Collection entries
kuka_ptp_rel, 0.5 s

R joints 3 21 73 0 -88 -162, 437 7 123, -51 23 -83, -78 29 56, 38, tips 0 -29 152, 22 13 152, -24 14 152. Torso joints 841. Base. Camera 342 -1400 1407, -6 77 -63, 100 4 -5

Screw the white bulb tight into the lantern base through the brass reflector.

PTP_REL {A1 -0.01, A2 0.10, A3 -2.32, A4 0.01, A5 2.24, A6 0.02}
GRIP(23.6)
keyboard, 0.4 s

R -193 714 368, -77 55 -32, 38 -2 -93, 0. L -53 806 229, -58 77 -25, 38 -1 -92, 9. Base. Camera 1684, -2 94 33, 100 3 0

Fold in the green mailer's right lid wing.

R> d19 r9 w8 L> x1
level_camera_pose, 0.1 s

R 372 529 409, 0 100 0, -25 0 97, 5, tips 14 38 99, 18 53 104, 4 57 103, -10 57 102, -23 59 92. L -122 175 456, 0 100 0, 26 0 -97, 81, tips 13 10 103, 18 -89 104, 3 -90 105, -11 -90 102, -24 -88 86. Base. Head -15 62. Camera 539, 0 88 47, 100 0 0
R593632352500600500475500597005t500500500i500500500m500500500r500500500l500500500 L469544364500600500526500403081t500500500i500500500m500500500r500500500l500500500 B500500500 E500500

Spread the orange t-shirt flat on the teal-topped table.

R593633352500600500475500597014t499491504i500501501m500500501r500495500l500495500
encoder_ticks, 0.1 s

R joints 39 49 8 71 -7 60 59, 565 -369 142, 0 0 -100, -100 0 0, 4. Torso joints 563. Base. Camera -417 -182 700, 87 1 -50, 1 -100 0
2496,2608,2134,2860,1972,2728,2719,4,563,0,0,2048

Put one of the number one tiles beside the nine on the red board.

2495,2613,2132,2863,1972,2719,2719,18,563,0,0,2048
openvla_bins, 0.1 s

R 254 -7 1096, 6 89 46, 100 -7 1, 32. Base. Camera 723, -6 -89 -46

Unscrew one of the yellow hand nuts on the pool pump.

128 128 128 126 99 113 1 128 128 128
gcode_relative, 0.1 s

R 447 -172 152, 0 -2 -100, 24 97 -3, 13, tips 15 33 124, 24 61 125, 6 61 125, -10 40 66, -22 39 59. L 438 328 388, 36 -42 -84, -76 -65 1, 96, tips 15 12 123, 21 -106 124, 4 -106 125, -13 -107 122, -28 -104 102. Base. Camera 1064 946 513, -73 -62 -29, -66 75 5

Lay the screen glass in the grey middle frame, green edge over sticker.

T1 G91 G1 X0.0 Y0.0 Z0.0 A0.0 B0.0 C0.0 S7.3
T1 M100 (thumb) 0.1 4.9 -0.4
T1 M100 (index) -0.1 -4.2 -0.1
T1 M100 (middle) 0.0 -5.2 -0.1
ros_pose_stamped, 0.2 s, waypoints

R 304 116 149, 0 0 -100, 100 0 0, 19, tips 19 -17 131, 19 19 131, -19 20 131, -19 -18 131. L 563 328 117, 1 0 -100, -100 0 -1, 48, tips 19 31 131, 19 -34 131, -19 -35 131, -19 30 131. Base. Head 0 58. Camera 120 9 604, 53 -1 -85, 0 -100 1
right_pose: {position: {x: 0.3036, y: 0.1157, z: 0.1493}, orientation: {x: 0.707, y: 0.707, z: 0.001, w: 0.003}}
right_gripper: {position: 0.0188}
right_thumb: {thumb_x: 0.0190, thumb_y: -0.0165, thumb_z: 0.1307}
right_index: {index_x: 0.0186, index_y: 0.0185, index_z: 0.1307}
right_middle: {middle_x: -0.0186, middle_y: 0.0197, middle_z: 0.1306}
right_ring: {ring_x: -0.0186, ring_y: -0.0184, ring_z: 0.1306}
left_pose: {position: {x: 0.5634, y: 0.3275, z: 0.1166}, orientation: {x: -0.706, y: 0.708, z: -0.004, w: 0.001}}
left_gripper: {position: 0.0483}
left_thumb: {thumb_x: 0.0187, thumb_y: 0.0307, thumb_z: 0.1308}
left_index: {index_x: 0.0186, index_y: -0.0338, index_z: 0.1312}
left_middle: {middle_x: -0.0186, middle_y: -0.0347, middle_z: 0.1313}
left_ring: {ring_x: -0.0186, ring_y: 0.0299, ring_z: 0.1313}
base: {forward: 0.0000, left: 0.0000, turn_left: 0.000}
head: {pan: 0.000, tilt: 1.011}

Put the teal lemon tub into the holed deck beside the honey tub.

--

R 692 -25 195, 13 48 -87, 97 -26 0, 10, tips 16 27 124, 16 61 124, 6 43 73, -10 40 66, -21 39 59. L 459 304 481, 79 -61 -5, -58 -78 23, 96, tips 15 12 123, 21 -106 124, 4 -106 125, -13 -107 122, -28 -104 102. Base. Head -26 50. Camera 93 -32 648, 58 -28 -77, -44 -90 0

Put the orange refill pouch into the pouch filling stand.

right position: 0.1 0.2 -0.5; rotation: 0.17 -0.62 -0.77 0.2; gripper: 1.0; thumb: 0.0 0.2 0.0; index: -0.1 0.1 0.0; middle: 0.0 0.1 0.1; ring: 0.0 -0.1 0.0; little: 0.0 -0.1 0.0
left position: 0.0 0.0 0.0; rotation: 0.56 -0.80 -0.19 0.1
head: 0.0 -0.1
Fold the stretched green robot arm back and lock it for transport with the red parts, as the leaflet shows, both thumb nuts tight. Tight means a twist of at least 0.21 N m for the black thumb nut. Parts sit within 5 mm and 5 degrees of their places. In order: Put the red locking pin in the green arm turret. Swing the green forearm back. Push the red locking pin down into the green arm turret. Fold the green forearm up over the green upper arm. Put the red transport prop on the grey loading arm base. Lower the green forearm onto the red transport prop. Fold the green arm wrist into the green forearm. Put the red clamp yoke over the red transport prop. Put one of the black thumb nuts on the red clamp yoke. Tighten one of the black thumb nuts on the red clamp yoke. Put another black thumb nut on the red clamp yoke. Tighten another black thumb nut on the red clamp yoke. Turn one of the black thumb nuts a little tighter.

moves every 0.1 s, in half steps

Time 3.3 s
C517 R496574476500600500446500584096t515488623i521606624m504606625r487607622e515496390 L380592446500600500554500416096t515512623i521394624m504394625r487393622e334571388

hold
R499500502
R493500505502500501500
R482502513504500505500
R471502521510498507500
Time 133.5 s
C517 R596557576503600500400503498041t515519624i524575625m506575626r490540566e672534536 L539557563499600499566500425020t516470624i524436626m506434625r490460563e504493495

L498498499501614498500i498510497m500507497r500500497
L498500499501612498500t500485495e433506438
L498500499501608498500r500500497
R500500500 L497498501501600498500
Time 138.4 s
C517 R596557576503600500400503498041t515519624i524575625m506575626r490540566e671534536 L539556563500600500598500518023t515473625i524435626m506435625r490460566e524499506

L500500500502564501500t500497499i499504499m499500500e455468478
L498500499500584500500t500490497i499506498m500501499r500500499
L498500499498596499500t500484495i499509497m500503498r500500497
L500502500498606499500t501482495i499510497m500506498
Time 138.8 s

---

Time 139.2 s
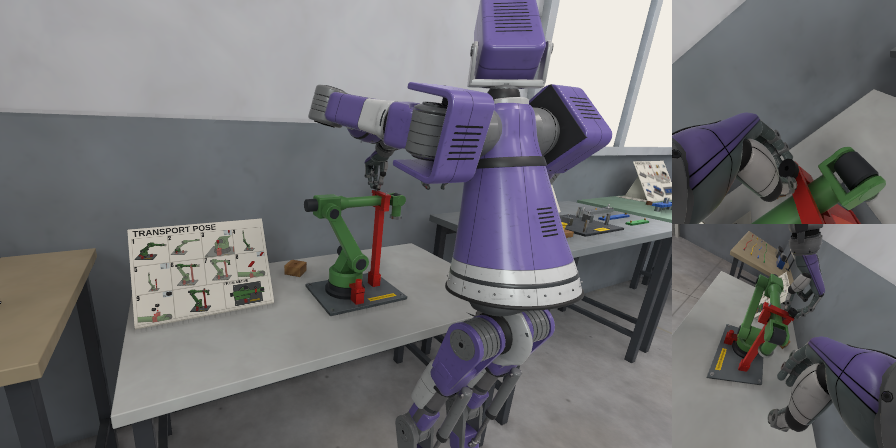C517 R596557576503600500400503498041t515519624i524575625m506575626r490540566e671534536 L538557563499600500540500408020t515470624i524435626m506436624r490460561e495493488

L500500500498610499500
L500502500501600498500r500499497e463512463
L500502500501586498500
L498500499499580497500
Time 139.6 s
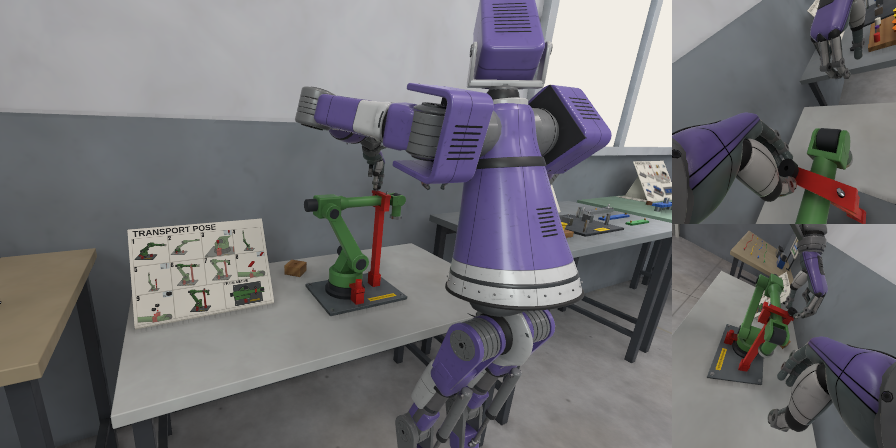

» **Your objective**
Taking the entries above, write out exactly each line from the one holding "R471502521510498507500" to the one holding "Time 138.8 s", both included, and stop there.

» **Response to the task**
R471502521510498507500
Time 133.5 s
C517 R596557576503600500400503498041t515519624i524575625m506575626r490540566e672534536 L539557563499600499566500425020t516470624i524436626m506434625r490460563e504493495

L498498499501614498500i498510497m500507497r500500497
L498500499501612498500t500485495e433506438
L498500499501608498500r500500497
R500500500 L497498501501600498500
Time 138.4 s
C517 R596557576503600500400503498041t515519624i524575625m506575626r490540566e671534536 L539556563500600500598500518023t515473625i524435626m506435625r490460566e524499506

L500500500502564501500t500497499i499504499m499500500e455468478
L498500499500584500500t500490497i499506498m500501499r500500499
L498500499498596499500t500484495i499509497m500503498r500500497
L500502500498606499500t501482495i499510497m500506498
Time 138.8 s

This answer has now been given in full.